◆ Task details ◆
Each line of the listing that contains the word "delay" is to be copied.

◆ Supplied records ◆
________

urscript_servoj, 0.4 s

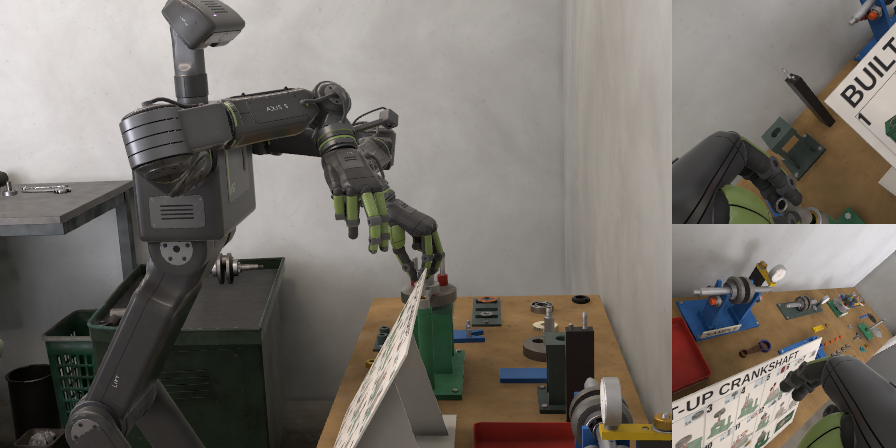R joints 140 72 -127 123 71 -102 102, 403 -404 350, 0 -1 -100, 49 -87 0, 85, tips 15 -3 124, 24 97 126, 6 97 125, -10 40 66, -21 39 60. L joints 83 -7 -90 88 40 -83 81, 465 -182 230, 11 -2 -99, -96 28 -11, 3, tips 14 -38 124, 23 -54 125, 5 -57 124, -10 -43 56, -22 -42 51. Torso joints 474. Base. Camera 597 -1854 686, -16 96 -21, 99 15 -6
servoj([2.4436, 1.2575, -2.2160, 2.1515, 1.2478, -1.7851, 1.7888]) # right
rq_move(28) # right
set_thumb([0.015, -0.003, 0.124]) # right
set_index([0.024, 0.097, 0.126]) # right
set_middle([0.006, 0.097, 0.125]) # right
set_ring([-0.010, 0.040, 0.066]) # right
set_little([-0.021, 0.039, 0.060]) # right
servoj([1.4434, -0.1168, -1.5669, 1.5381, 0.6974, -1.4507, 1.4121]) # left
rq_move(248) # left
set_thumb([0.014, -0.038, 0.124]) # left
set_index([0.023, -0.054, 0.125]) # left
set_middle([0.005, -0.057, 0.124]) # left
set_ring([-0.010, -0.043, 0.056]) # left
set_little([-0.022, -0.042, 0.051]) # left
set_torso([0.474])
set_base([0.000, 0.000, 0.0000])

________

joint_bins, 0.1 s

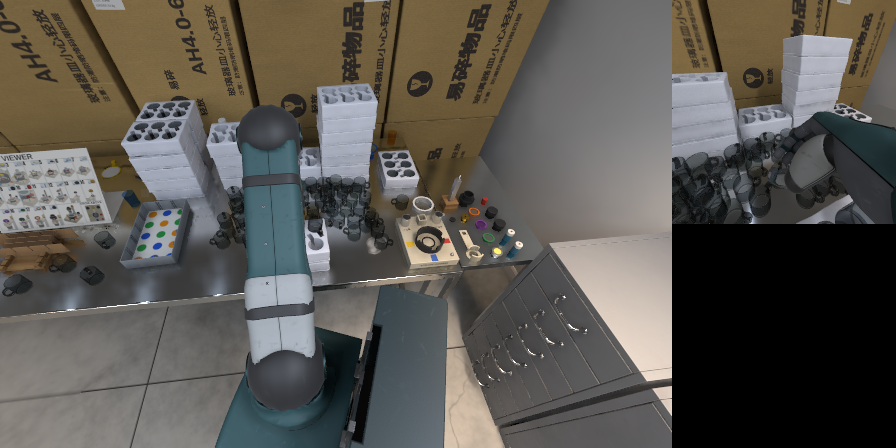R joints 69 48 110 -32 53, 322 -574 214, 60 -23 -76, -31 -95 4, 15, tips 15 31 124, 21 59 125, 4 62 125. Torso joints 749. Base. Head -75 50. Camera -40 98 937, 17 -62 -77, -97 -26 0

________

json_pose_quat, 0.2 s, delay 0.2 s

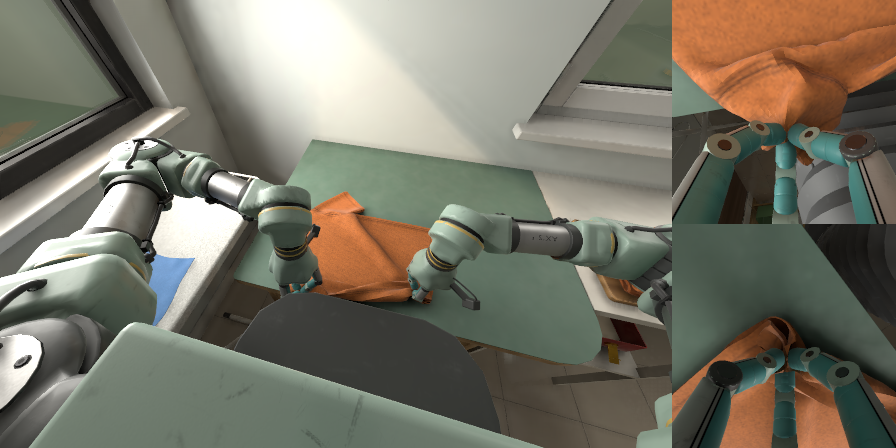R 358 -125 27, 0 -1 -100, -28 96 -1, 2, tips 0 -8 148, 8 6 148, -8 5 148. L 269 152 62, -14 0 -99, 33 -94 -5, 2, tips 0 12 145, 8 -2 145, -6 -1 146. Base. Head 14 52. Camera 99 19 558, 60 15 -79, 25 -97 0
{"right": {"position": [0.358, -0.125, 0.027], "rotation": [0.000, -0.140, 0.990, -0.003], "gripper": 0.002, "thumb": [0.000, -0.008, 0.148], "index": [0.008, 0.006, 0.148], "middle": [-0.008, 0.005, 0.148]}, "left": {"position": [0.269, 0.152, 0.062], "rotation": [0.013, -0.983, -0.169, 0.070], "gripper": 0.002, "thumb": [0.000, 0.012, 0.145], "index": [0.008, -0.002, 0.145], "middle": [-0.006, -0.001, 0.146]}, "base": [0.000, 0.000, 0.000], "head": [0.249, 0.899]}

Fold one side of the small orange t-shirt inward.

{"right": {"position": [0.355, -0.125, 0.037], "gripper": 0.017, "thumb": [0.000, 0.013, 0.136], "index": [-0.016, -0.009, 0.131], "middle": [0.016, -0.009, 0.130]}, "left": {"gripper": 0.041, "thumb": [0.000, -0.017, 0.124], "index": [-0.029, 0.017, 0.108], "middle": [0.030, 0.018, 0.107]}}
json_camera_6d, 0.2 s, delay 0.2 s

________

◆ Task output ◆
json_pose_quat, 0.2 s, delay 0.2 s
json_camera_6d, 0.2 s, delay 0.2 s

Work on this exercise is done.